Thirdly, if you want several Grok instances running on you machine, then only the first one can grab and use port 8080, so the others will have to be configured to use some other port.

The solution is to edit your project’s buildout.cfg and look for the [zopectl] section, which defines basic information about the little web server that Grok comes with by default. You need to add a line that looks like:

address = localhost:8012

This will make the whole [zopectl] section, at least on the version of Grok I’m using, look something like:

[zopectl]
recipe = zc.zope3recipes:instance
application = app
zope.conf = ${data:zconfig}
address = localhost:8012

The address can either be a plain port number, like 8012, or can specify both an interface’s IP address followed by a port number, like localhost:8012 or my.host.com:80.

After changing the address, you must re-run buildout for your change to have any effect! There have been many occasions on which I have adjusted this setting, and then been puzzled about why it is having no effect, because I forgot to re-run the ./bin/buildout command.

Note that, if you include the IP address and colon instead of just a bare port number, you are indirectly specifying which interface Grok will listen on by naming the IP address associated with the interface. This might confuse you at first. It means that you are not giving an actual interface name — Grok will not understand if you tell it to listen on lo or eth0 or wlan0. Instead, you have to look at the output of a command like ifconfig -a or ip a, find the IP address associated with the interface, and then name either the raw IP address or else a host name that points at that IP address.

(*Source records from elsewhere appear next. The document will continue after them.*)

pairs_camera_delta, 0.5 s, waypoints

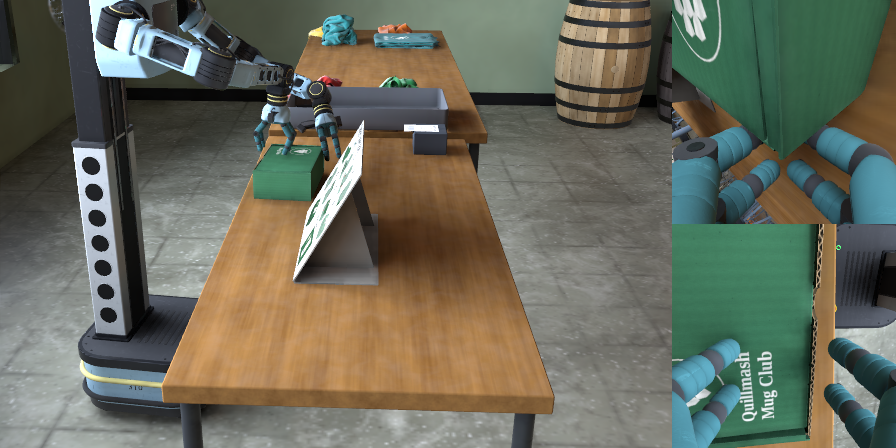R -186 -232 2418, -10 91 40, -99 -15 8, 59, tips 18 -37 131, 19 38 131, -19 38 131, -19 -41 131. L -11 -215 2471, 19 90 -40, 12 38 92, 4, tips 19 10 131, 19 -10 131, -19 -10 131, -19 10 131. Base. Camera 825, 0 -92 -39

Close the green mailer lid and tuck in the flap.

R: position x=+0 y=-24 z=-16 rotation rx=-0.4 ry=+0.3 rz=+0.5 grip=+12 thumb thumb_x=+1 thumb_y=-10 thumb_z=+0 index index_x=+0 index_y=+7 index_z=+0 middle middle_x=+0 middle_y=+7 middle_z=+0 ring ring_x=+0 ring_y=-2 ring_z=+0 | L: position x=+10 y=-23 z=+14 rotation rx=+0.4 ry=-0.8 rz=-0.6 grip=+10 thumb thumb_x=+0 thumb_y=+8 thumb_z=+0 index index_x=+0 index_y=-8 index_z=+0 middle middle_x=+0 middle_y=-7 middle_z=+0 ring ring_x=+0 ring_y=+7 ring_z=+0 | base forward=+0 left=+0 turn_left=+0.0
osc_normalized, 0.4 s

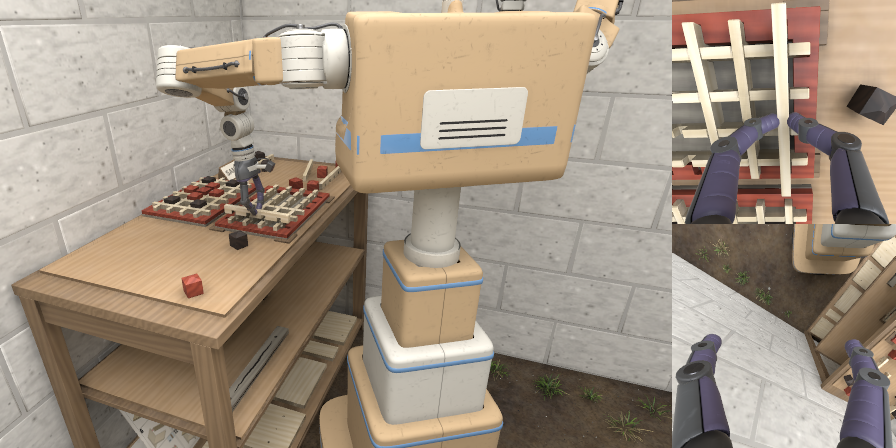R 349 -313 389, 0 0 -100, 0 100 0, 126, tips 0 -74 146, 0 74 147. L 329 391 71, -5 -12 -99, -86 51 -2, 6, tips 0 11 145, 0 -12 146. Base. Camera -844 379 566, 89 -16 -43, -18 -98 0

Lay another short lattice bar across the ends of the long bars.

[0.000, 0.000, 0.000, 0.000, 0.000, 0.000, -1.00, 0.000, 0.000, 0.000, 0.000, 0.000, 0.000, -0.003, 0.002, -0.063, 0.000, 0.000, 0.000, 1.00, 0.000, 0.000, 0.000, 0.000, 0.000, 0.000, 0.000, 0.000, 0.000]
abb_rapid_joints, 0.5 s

For example, since most machines define localhost as being the IP address 127.0.0.1 (check out the file /etc/hosts on a typical Unix machine to verify that your machine defines localhost this way), the following two address lines are equivalent:

address = 127.0.0.1:8080
address = localhost:8080

Note that all of this about the buildout.cfg only applies if you are using Grok’s built-in web server. If you are instead running it under a paste-based WSGI pipeline, or inside of Apache, or under a CherryPy web server, or through some other exotic mechanism, then what you put in the [zopectl] section of your buildout.cfg will probably not matter at all. (Or your buildout.cfg might not even have that section!) Instead, you would consult the documentation for the particular web server you’re using to find out how to set its listening address.

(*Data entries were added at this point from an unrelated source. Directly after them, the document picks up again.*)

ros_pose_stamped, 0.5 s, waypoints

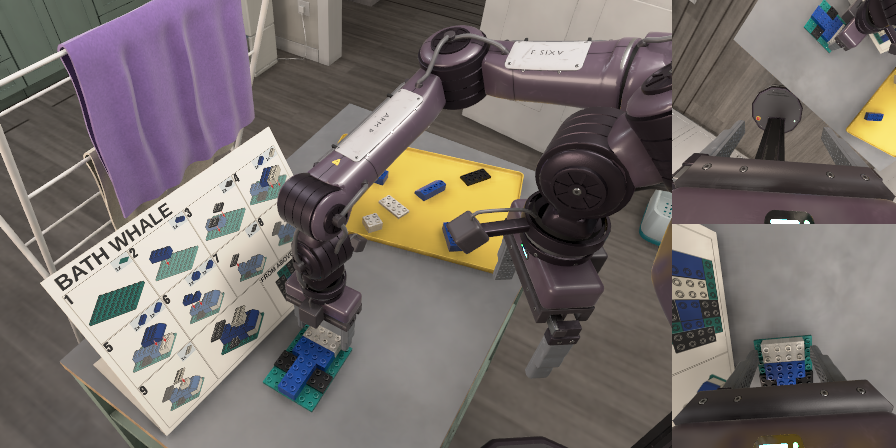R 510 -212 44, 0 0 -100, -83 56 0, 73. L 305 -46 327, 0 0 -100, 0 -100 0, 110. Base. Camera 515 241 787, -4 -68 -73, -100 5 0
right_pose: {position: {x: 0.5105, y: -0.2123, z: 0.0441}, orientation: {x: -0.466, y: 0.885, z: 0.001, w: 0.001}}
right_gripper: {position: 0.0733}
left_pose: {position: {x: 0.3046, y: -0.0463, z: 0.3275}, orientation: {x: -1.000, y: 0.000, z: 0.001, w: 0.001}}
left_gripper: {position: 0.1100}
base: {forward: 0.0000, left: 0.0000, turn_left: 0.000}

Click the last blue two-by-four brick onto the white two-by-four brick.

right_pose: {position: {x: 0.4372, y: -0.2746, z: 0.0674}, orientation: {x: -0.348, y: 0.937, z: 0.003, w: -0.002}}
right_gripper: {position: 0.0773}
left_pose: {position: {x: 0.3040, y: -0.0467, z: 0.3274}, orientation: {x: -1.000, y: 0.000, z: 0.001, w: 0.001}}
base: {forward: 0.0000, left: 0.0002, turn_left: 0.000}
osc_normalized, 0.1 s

But the central lesson of this HOWTO is the same regardless of the web server you use: letting a web application listen on all of your computer’s interfaces is dangerous if the application is not finished, polished, tested, and ready for attacks from the very clever criminals on the Internet who will test and probe every page, every form, and every script for some way to exploit a flaw. Until your application is ready to go live, you should have it listen only on localhost for connections coming directly from your machine.

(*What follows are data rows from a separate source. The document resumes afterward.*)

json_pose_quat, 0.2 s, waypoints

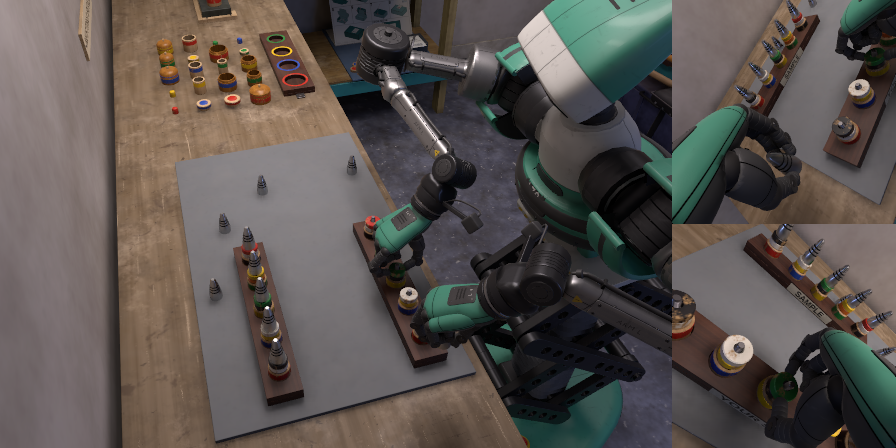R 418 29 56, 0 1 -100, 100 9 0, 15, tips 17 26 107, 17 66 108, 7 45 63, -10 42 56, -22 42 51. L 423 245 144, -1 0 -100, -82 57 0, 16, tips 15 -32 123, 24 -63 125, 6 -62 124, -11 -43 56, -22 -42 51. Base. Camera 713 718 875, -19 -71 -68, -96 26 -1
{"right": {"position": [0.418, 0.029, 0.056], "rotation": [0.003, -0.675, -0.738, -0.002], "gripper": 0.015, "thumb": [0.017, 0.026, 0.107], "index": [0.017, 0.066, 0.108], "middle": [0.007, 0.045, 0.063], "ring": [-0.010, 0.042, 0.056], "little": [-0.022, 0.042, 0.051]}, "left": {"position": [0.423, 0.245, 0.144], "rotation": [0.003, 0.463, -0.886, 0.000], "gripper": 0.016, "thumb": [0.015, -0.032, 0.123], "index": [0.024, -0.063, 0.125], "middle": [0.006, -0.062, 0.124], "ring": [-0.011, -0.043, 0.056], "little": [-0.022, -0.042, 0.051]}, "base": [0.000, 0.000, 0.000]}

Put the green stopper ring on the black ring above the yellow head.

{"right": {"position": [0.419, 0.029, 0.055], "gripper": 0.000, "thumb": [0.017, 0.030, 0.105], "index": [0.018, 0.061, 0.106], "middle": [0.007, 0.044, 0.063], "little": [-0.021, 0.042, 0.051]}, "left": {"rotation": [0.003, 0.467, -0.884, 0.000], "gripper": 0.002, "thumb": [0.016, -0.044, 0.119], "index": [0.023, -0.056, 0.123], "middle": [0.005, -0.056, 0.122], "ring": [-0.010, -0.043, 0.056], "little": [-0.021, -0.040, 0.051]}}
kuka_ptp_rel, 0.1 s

If your web browser runs on a different machine than the one on which you’re developing your Grok application, but you still want the safety of having Grok listen only on the loopback interface, there are ways that you can VPN or tunnel a connection to the development machine so that your web browser’s connections look like they’re coming from “localhost”. Though port-forwarding is a big issue that I cannot cover in detail here (try a Google search), I should mention that I myself usually develop my Grok apps on a server that’s a different machine than my desktop where Firefox runs, and that the following command lets me cause port 8080 on my desktop to actually make a request to port 8080 on the server from its own loopback interface:

ssh -N -L 8080:localhost:8080 my.server.com

Note that a properly configured firewall is another way to prevent hosts out on the Internet from connecting to your development Grok instances.

Finally, even when someone is finished and ready to deploy their Grok app, an experienced web developer will often leave it listening on localhost and protect it by putting it behind another HTTP implementation as a proxy — such as Apache, Squid, Pound, or Varnish. But that is a large topic that deserves a HOWTO of its own!